Microsoft Entra Entitlement Management Spoke

  • Release version: Australia
  • Updated March 12, 2026
  • 2 minutes to read

    • Retrieves details of access packages and access package assignments in Microsoft Entra Entitlement Management from your ServiceNow instance.

    Integration Hub subscription

    This spoke requires an Integration Hub subscription. For more information, see Legal schedules - IntegrationHub overview.

    Supported versions

    This spoke was built for Microsoft Entra Entitlement Management v1.0, but may be compatible with later versions.

    Spoke dependencies

    If you’re having trouble installing the app, ensure that these dependent plugins are installed:
    • Complex Object (com.glide.cobject)
    • ServiceNow IntegrationHub Runtime (com.glide.hub.integration.runtime)
    • ServiceNow IntegrationHub Action Template - Data Stream (com.glide.hub.action_type.datastream)
    • ServiceNow IntegrationHub Action Step - REST (com.glide.hub.action_step.rest)
    Note:
    Some of these plugins are licensable features and require appropriate licenses, if used outside the spoke implementation.

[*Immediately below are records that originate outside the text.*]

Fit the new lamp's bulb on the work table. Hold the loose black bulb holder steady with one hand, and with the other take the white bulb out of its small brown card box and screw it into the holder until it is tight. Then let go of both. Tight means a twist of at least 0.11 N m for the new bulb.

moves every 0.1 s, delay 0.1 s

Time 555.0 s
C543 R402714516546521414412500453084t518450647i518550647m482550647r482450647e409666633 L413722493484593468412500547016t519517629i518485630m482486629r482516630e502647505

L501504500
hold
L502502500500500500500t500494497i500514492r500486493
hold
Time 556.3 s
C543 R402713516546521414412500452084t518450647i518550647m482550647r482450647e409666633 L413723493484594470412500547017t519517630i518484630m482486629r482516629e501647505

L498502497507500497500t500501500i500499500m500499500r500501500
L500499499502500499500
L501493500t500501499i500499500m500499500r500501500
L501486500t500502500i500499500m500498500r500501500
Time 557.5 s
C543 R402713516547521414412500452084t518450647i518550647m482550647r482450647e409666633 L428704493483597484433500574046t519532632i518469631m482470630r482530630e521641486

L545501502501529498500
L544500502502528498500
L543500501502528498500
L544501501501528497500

    Microsoft Entitlement Management account requirements

    The Microsoft Entitlement Management spoke requires creating a custom app on your Microsoft Entra account to generate OAuth 2.0 tokens. See: Create a custom application in Azure portal.

    Spoke actions

    The Microsoft Entra Entitlement Management spoke provides actions to automate entitlement management tasks when events occurs in your ServiceNow instance. Available actions include:

    Note:
    To use the actions, ensure that you provide at least one of the required permissions.
    Category Action Description Permissions Required (from least to most privileged)
    Access Package Assignment Management Look up Access Package Assignment Retrieves the details of the specified access package assignment. Delegated (work or school account) EntitlementManagement.Read.All, EntitlementManagement.ReadWrite.All
    Delegated (personal Microsoft account) Not supported
    Application EntitlementManagement.Read.All, EntitlementManagement.ReadWrite.All
    Look up Access Package Assignments Stream Retrieves the list of all the assignments (both active and expired) that the caller has access to read, across all catalogs and access packages. Delegated (work or school account) EntitlementManagement.Read.All, EntitlementManagement.ReadWrite.All
    Delegated (personal Microsoft account) Not supported
    Application EntitlementManagement.Read.All, EntitlementManagement.ReadWrite.All
    Look up Access Package Assignments Stream by User Retrieves the list of all the assignments (active and expired) that the caller has access to read, across all catalogs and access packages where the signed-in user is the target. Signed-in user is the user whose Entra credentials were used while generating the token. Delegated (work or school account) EntitlementManagement.Read.All, EntitlementManagement.ReadWrite.All
    Delegated (personal Microsoft account) Not supported
    Application Not supported
    Access Package Management Look up Access Package Retrieves the details of the specified access package. Delegated (work or school account) EntitlementManagement.Read.All, EntitlementManagement.ReadWrite.All
    Delegated (personal Microsoft account) Not supported
    Application EntitlementManagement.Read.All, EntitlementManagement.ReadWrite.All
    Look up Access Packages Stream Retrieves the list of all access packages across all catalogs. Delegated (work or school account) EntitlementManagement.Read.All, EntitlementManagement.ReadWrite.All
    Delegated (personal Microsoft account) Not supported
    Application EntitlementManagement.Read.All, EntitlementManagement.ReadWrite.All
    Look up Access Packages Stream by User Retrieves the list of all access packages across all catalogs for which the signed-in user is allowed to submit access requests. Signed-in user is the user whose Entra credentials were used while generating the token. Delegated (work or school account) EntitlementManagement.Read.All, EntitlementManagement.ReadWrite.All
    Delegated (personal Microsoft account) Not supported
    Application Not supported

    Connection and credential alias requirements

    Integration Hub uses aliases to manage connection and credential information, and OAuth credentials. Using an alias eliminates the need to configure multiple credentials and connection information profiles when using multiple environments. If the connection or credential information changes, you don't need to update any actions that use the connection.